TRIM14 acts in cell proliferation, differentiation, morphogenesis, autophagy and in the initiation of the anti-viral immune response by innate immunity.^[3]^[4]^[5]

Overexpression of TRIM14 in mouse embryonic stem cells (mESC) leads to upregulation of several genes (hsp90ab1, prr13, pu.1, tnfrsf13c (baff-r), tnfrsf13b (taci), hlx1, hbp1, junb and pdgfrb) which are involved in early stage differentiation of embryonic stem cells, in the mesodermal layer. The same genes are upregulated in human embryonic kidney cells 293 (HEK293) (except for hlx1, hbp1, junb and pdgfrb). Therefore, TRIM14 regulates gene expression in different cell types by an universal mechanism: interaction with the transcription factors common to TRIM proteins.^[5]^[6] The mouse homologue of TRIM14, the "Pub protein", was shown to interact with transcription factor PU.1 (SPI1) and inhibit its activity.^[7] PU.1 is a transcription factor critical for proliferation and differentiation of myeloid cells and B lymphocytes.^[8]^[9] Hence, TRIM14 (Pub) is likely associated with the regulation of development of the immune cells.

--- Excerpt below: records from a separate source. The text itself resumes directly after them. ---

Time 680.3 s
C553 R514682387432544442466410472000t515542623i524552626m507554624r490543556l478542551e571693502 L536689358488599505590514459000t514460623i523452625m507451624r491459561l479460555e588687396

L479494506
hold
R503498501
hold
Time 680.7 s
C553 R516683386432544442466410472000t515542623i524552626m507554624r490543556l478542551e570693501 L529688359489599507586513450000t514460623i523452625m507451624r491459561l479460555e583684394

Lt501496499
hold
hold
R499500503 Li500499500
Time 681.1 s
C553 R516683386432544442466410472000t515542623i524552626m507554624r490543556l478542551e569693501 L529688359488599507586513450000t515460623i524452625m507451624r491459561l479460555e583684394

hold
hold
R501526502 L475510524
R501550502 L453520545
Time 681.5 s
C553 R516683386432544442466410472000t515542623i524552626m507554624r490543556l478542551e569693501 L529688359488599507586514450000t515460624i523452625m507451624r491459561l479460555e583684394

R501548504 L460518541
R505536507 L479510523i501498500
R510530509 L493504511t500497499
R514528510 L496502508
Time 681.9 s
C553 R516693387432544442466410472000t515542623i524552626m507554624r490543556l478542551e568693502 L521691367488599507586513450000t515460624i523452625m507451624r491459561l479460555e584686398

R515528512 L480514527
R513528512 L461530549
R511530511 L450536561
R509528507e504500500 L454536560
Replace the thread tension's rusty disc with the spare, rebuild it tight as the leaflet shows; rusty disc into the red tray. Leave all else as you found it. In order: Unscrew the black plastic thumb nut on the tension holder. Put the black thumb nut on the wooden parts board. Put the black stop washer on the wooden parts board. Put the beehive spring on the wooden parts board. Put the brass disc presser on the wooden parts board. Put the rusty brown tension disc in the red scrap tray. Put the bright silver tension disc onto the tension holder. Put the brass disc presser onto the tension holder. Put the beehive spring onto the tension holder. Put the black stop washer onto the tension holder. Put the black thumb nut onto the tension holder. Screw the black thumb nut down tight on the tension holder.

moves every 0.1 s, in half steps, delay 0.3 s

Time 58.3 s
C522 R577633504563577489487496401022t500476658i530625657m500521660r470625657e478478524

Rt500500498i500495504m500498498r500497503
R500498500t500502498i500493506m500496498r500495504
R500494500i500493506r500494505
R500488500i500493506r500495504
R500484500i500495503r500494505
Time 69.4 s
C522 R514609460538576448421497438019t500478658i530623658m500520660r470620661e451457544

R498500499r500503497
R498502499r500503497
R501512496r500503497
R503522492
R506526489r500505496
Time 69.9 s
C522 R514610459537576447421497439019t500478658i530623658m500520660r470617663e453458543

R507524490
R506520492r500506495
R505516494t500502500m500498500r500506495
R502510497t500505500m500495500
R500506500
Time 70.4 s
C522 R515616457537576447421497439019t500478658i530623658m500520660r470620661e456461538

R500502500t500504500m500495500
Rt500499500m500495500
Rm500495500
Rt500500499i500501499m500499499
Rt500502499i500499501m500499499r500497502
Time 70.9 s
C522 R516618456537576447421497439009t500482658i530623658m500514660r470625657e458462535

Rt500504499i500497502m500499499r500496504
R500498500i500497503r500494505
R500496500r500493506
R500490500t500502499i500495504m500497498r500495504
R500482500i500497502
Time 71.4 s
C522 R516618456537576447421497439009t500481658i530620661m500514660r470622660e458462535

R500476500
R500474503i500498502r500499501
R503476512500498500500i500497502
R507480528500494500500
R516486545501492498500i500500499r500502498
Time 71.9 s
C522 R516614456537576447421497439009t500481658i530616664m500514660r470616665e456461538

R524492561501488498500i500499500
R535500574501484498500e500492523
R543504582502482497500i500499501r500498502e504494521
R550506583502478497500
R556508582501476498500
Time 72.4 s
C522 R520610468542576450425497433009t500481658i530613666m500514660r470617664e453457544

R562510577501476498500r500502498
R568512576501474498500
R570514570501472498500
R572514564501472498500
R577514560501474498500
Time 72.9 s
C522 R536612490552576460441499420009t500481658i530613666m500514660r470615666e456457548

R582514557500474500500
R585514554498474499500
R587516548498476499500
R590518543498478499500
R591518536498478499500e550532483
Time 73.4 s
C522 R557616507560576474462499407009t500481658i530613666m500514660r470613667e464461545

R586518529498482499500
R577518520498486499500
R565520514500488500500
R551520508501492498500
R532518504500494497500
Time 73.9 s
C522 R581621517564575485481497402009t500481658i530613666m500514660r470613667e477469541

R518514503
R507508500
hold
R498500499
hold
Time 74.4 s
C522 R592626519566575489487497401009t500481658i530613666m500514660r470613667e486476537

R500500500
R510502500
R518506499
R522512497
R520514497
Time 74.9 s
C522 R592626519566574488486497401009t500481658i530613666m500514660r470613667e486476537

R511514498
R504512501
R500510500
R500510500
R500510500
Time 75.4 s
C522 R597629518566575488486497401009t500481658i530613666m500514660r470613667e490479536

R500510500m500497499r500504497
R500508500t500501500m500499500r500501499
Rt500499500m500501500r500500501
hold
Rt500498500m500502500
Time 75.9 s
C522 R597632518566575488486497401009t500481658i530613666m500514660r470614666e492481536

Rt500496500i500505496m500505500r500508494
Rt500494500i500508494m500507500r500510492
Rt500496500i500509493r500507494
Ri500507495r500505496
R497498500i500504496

TRIM14 transfected HEK293 cell show increased transcription of eighteen genes involved in the innate immune system. They are ifna, il6 (ifnb2), isg15, raf-1, NF-kB (nf-kb1, rela, nf-kb2, relb), grb2, grb3-3, traf3ip2, junB, c-myb, pu.1, akt1, tyk2, erk2, and mek2. In the same cells, the stable expression of TRIM14 allowed the suppression of the replication of Sindbis virus.^[3] The influence of TRIM14 on RNA viruses replication was proven in several experiments ^[10]^[11]^[12]^[13] and it was found to be upregulated in viral-infected tissues.^[13]^[14]^[15] Additionally, TRIM14 knockout mice are lethal after herpes simplex virus (HSV) infection.^[4]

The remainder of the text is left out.